¿Qué comen las mantis religiosas?

Las mantis religiosas son un tipo de insectos pertenecientes a la familia Mantidae o mántidos. Se les conoce como “mantis religiosas” por la posición de sus patas delanteras, que están dobladas y juntas en un ángulo que recuerda a la posición de oración.

Pueden tener distintos colores: verdes, marrones o grises. Tienen actividad diurna y son grandes cazadoras. Usan sus patas delanteras para atrapar a sus víctimas.

Alimentación

Insectos, polillas, lagartijas y ranas pequeñas son alimento habitual de la mantis. Las atrapa y las devora completamente.

Para ello es capaz de mantenerse totalmente inmóvil durante largas horas, acechando a sus presas para cazarlas en el momento adecuado.

La mantis posee una gran visión que le permite observar a otros insectos que se acercan a ella mientras permanece inmóvil pasando totalmente desapercibida. Le basta un ágil movimiento de sus patas delanteras para sorprender a su víctima.

Durante años se tenía la creencia de que estos insectos eran depredadores de los cultivos, pero ahora se conoce que, por el contrario, cumplen un papel muy beneficioso, ya que colaboran en el control de plagas.

Características

Las mantis religiosas se caracterizan por su cuerpo delgado y su forma alargada, pudiendo medir entre 5 y 8 centímetros de largo.

La coloración del cuerpo es verde brillante o marrón, lo que les permite camuflarse perfectamente entre los árboles y plantas.

Tienen una cabeza con forma triangular, que puede girar unos 180 grados. Los ojos son grandes y tienen unas prominentes patas puntiagudas.

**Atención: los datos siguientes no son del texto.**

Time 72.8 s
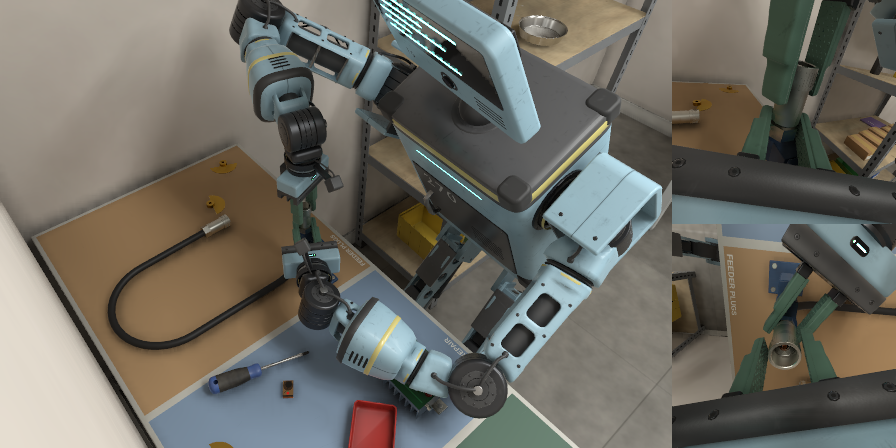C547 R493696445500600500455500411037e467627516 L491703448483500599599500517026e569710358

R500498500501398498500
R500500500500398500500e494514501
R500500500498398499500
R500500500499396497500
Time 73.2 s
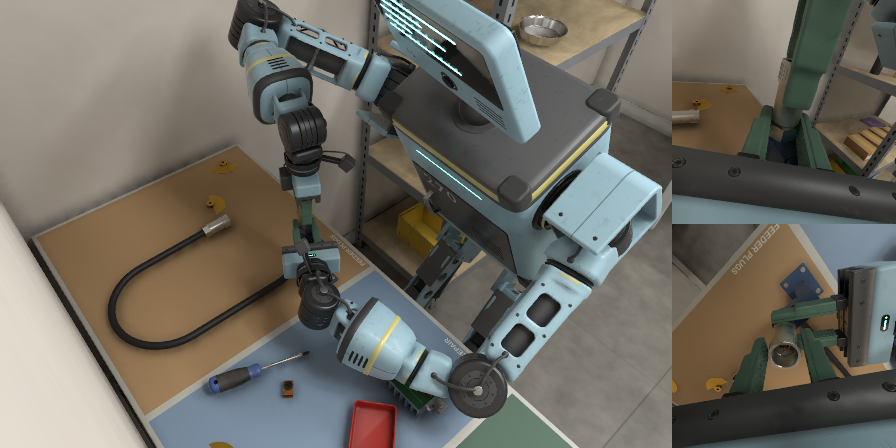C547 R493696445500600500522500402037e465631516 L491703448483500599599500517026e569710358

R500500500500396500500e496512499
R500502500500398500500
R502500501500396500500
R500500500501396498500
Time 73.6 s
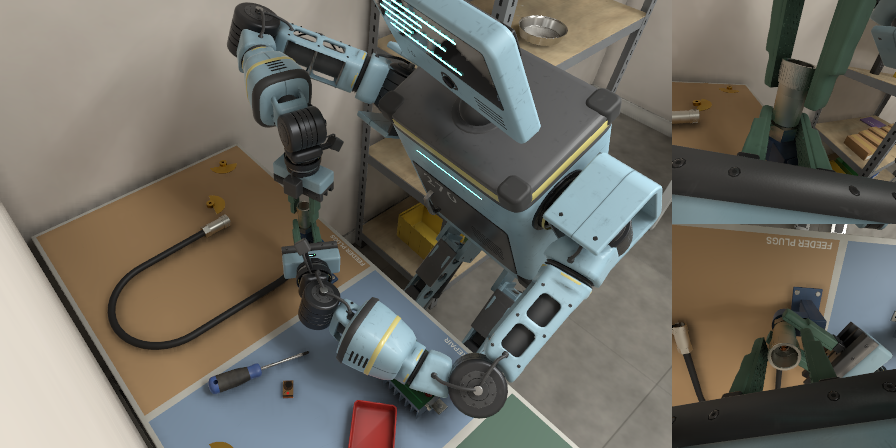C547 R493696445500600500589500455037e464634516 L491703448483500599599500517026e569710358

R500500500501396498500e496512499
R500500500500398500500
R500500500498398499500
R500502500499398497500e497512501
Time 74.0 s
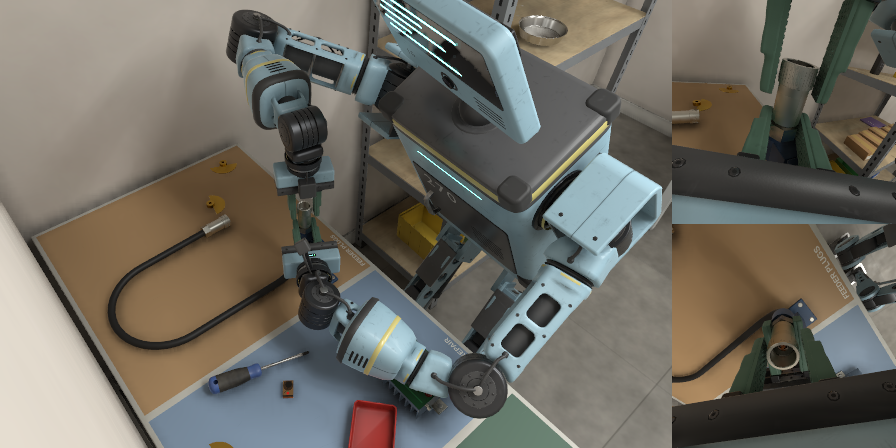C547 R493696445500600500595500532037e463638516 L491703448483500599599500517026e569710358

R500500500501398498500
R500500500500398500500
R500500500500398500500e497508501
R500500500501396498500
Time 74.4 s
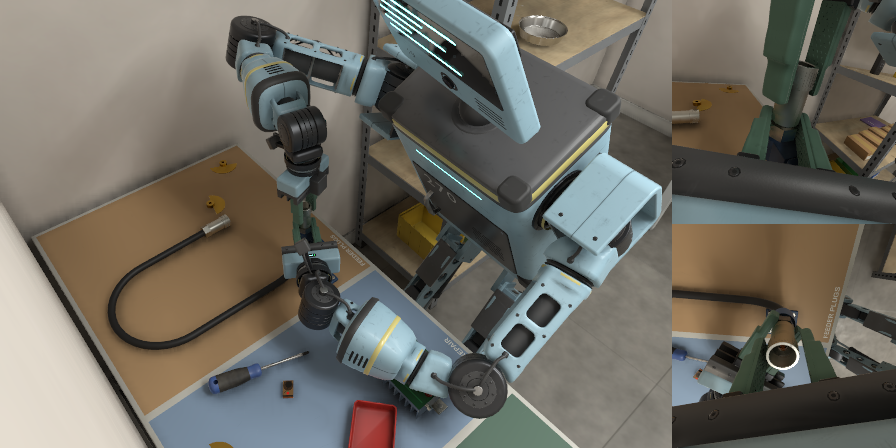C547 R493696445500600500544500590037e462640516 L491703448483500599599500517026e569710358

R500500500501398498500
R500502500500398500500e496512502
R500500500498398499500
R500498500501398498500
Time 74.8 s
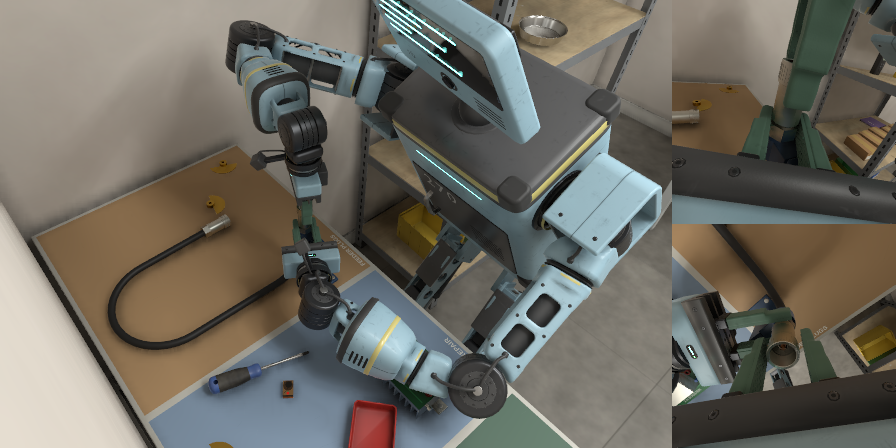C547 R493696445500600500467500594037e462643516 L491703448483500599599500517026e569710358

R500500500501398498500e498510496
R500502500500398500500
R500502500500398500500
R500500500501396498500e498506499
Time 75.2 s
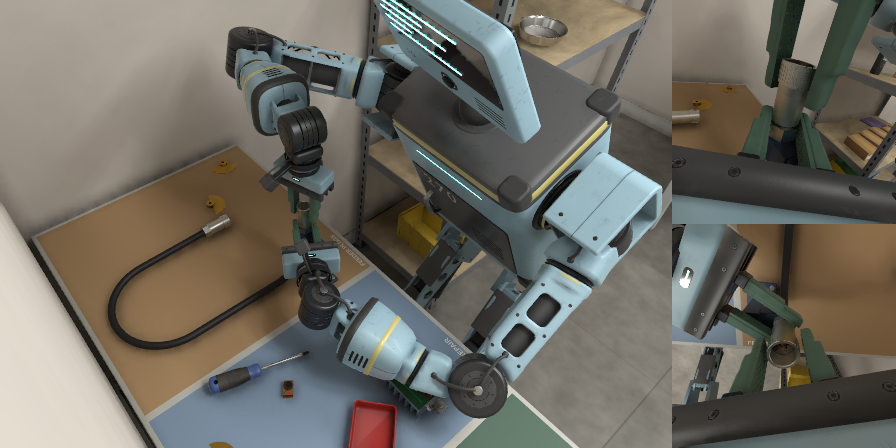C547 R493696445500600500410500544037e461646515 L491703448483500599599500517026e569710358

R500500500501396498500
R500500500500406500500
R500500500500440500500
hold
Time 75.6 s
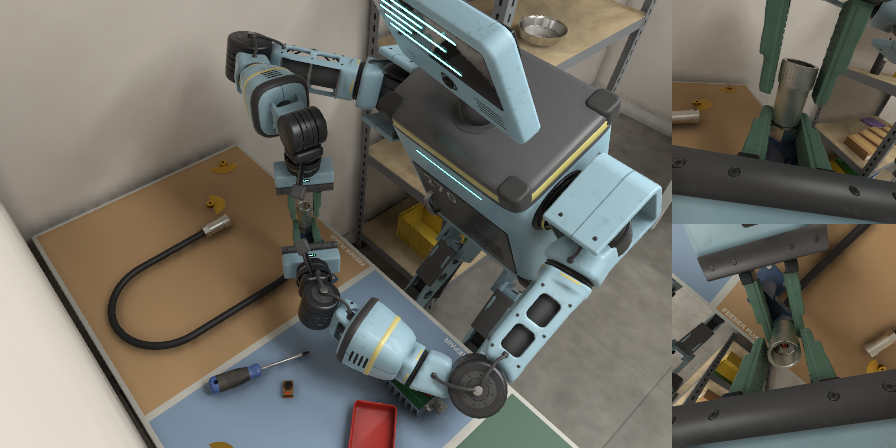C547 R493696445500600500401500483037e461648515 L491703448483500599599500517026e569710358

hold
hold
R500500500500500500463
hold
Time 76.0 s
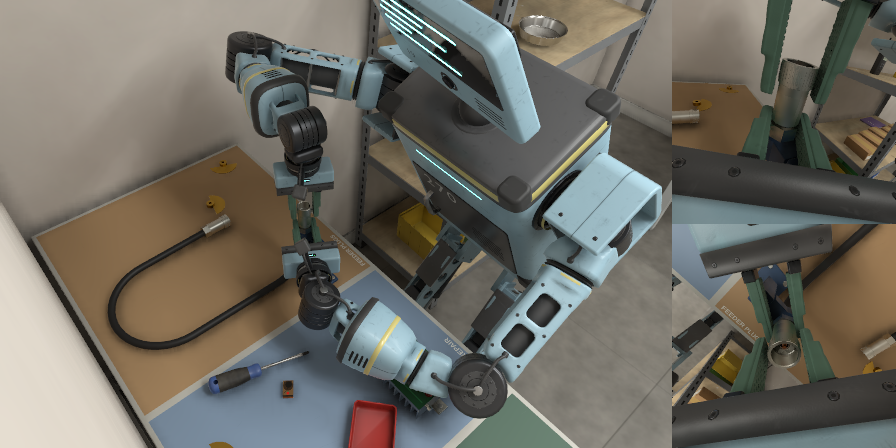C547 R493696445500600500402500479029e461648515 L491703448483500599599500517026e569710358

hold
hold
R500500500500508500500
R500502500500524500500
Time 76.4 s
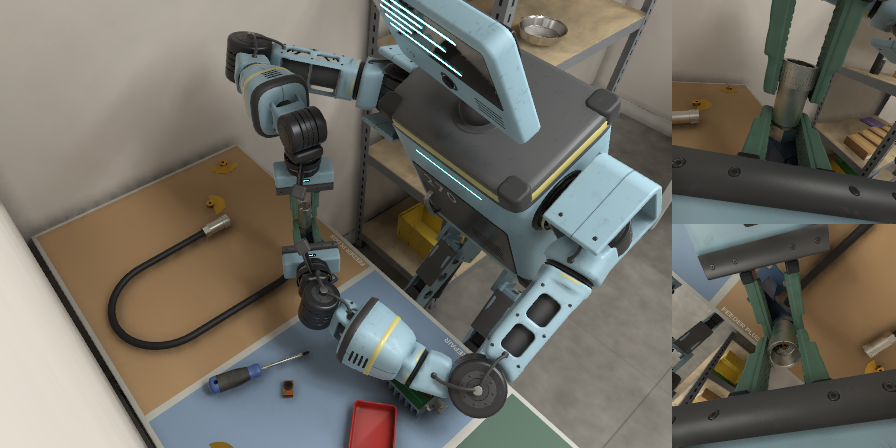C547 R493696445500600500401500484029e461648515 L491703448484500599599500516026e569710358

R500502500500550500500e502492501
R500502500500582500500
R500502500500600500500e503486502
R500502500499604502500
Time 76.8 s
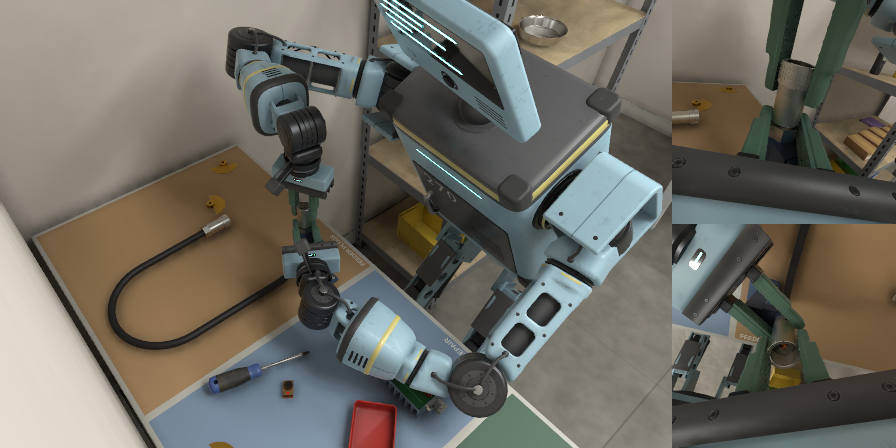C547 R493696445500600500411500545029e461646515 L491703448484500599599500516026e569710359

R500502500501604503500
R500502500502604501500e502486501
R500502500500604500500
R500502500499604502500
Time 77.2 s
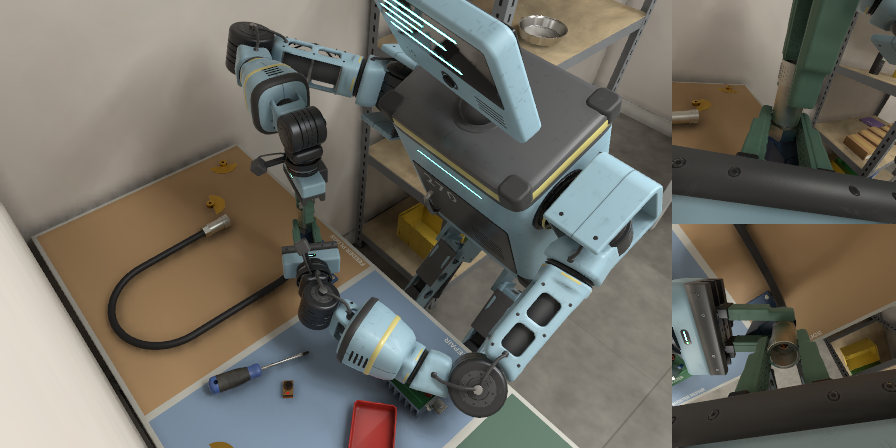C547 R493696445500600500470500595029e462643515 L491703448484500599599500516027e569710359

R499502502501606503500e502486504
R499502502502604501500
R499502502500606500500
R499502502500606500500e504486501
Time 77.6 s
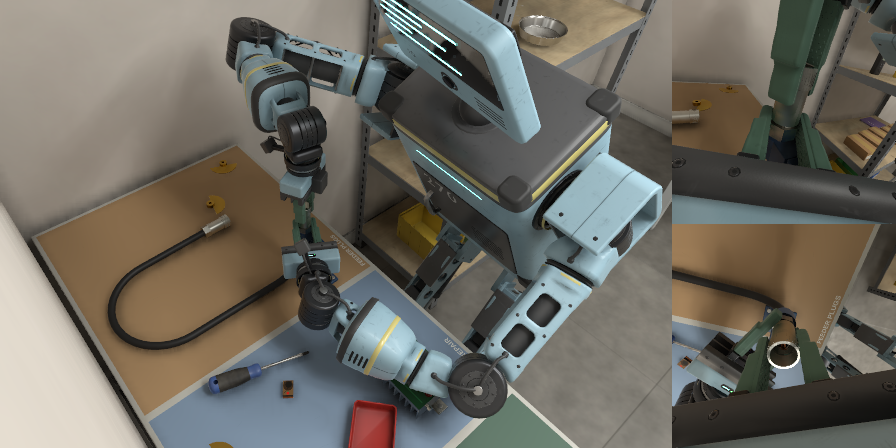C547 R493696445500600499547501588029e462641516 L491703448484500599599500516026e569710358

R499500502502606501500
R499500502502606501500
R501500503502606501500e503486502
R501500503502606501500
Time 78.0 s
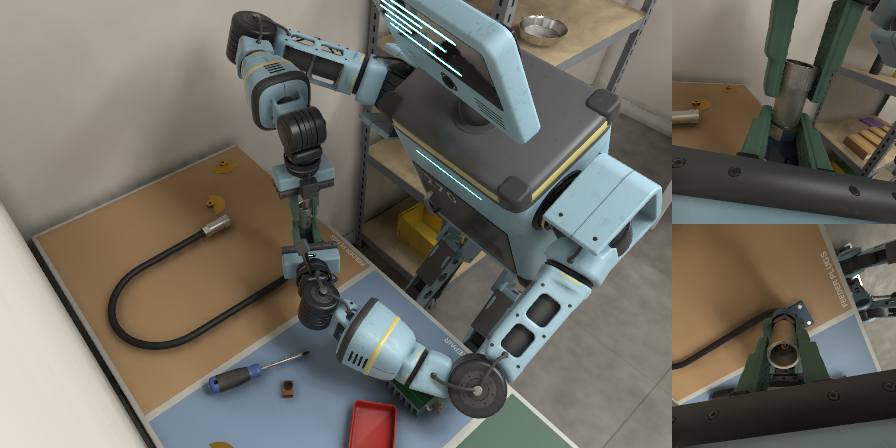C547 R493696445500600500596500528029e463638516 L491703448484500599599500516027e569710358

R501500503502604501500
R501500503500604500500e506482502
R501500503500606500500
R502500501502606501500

Las mantis religiosas son insectos solitarios que se aprovechan de su gran capacidad para pasar desapercibidas entre las plantas para tender emboscadas y cazar a los indefensos insectos que se cruzan en su camino.

Otra de las características más destacables de las mantis es que son caníbales, siendo la hembra la que devora al macho mientras dura el apareamiento o una vez finaliza.

Reproducción

El único momento en que hembras y machos se reúnen es en la época de apareamiento. La hembra atrae al macho a través de la segregación de feromonas.

Normalmente a final de verano o en otoño, la hembra deposita los huevos en una estructura llamada ooteca, la cual ata a las ramas de árboles o plantas.

Segrega una especie de espuma que se endurece muy pronto para proteger a los huevos hasta que se abran. Cada ooteca puede albergar entre 200 y 300 huevos.